Most mothers would be delighted if their six-year-old son was always smiling and laughing.
But for Logan McKechnie’s mum, Abby James, his constantly happy nature is a reminder of the difficulties life holds for him. Logan, who lives in Ballywalter, County Down, has Angelman Syndrome, a chromosome disorder which causes severe learning difficulties and leaves him unable to speak.
One of the side-effects is that Logan is easily excited and almost permanently laughing or smiling. But the youngster also suffers from epilepsy and has daily seizures. He is extremely active, able to crawl and is very agile, and can pull himself to stand up, but the youngster has no sense of danger and, as well as being on multiple medications, he has to wear a helmet to protect his head.
Logan communicates by using a mixture of basic signs, picture boards and gestures. He gets very little sleep at night, which also has a profound effect on his parents and two-year-old sister Emily.
When his family heard about specialist equipment which would enable Logan to sleep in safety, they were thrilled, but then came the bad news that the local authority wouldn’t fund it. So they turned to Newlife Foundation, a national charity which helps disabled and terminally ill children, to help fund the equipment, which costs over £4,750.
The Safespace – a room within a room – is designed to give children like Logan a safe environment which can help calm him ready for sleep but also provide a safe environment when he wakes during the night.
Logan’s mum, Abby, said: “At the moment Logan is in a pen bed – a sort of pen over a small single bed – but it is very cramped and no longer suitable for him.
“He is physically very mobile, crawling and climbing, and the Safespace will keep him safe at night – he won’t be able to get out and turn on the cooker, or the taps, for instance. Because he has epilepsy there is a danger he may fall and hit his head on a hard surface, so this will mean he is safe, and give us peace of mind.”
Newlife charity has pledged to raise the funds for Logan.
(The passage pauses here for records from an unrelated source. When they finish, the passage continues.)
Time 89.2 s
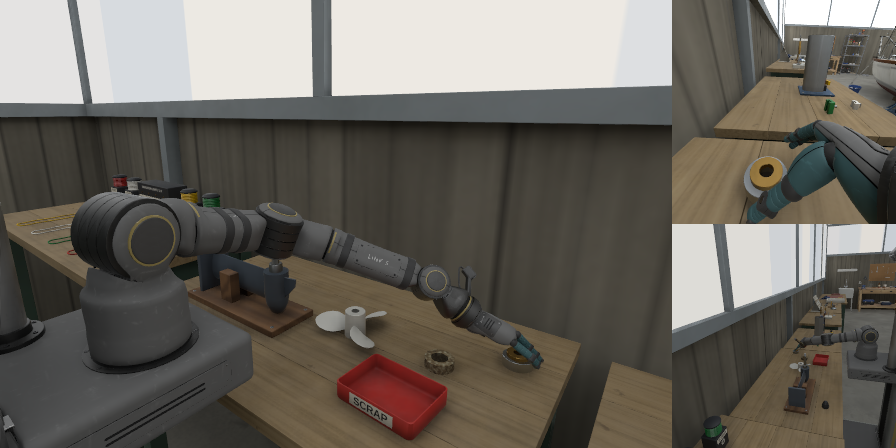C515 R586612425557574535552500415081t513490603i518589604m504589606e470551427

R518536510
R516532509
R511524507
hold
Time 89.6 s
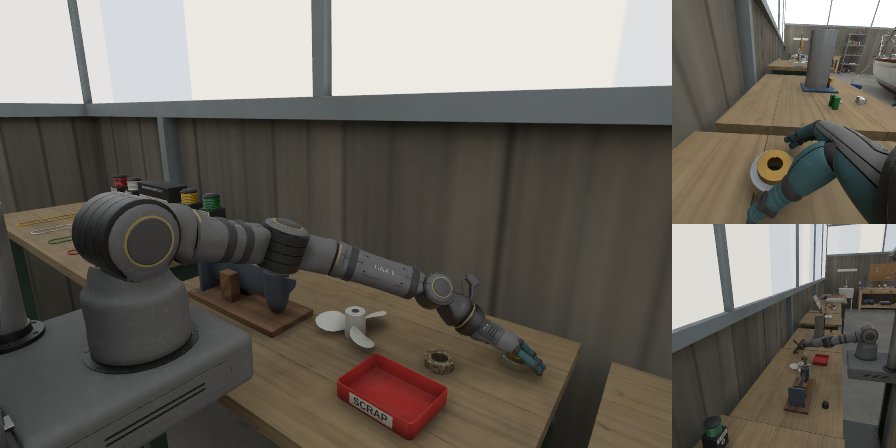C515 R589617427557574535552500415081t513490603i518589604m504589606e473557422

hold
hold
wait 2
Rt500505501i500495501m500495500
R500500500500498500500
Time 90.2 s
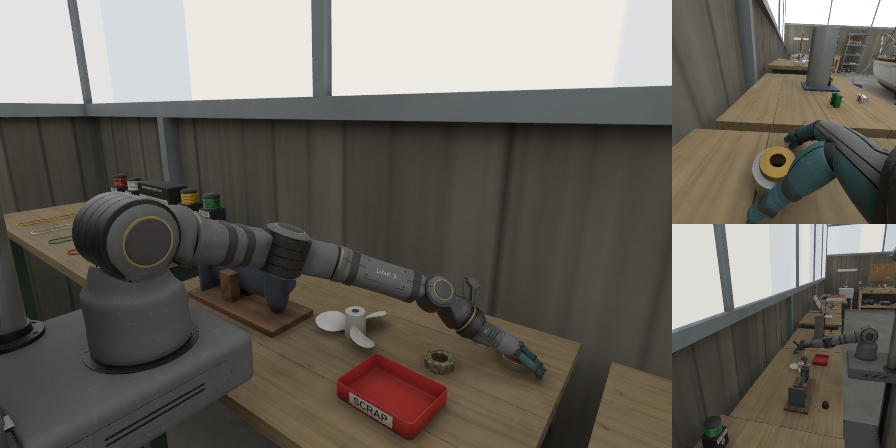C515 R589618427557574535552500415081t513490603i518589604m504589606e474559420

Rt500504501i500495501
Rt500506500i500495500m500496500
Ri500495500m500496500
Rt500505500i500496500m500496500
Last year the charity awarded £1.5million in equipment grants to children throughout the UK – including over £68,863 in Northern Ireland which helped 42 children. However, Newlife is experiencing a huge increase in demand on its resources; calls to its Nurse Helpline – 0800 902 0095 – have shot up compared to this time last year and there are thousands more hits on the charity’s website www.newlifecharity.co.uk
Newlife CEO Sheila Brown, OBE, said: “Our equipment grants are so vital to so many children, offering practical support to families in need. Equipment can range from a pain-relieving bed to communication aids, and from wheelchairs to standing frames. Equipment that costs from hundreds to several thousands of pounds really can revolutionise a child’s life.
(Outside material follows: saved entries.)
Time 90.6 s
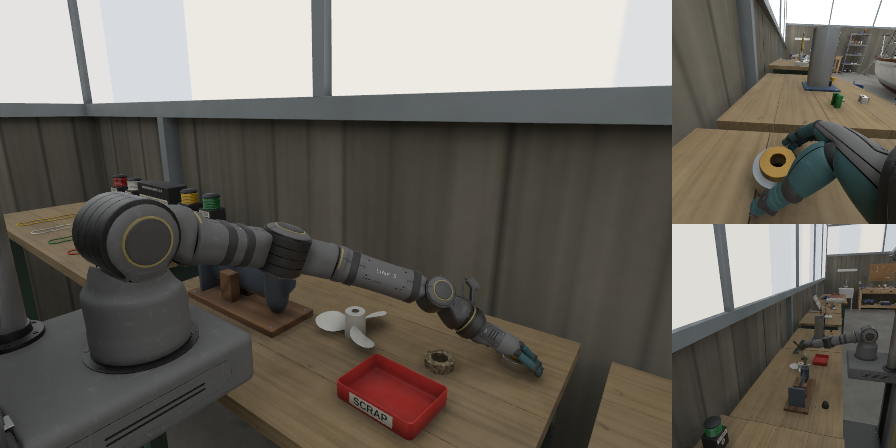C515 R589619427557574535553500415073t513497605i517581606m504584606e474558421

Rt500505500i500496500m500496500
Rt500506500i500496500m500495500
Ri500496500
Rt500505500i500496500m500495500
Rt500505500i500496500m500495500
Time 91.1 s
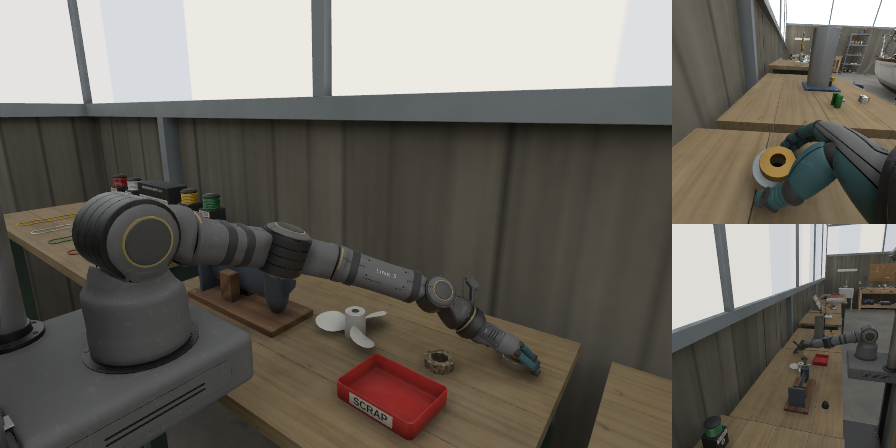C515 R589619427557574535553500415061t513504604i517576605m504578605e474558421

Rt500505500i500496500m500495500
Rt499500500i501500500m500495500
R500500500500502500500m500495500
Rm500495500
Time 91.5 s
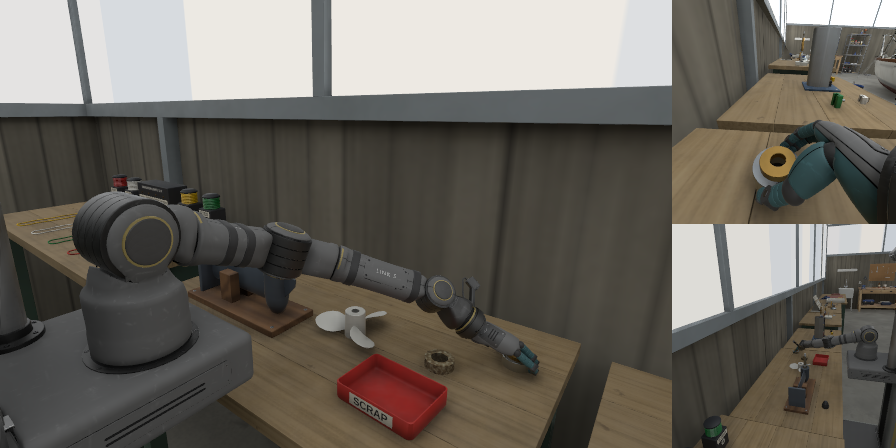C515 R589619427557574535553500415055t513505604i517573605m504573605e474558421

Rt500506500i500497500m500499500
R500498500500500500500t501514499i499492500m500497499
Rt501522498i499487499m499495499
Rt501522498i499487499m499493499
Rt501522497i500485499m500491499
“Because of the huge demand,” said Sheila, “we are calling on ‘local heroes’ to help us raise money to fund equipment in Northern Ireland. Newlife guarantees that 100 per cent of any gift or donation will go directly to local disabled children.”
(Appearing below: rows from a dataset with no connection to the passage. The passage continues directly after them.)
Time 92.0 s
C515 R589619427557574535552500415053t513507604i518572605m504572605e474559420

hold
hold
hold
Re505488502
Newlife is currently working with the families of six children in Northern Ireland who need specialist equipment totalling over £11,860. Newlife is calling on local individuals, groups, companies and organisations to come forward to help. Anyone wanting to support the charity can call the community fundraising team on freephone 0800 988 4640.
One hundred percent of all funds raised will be used to help disabled and terminally ill children in Northern Ireland. Any funds raised over that which is required for Logan will be ring-fenced to help more Northern Ireland children.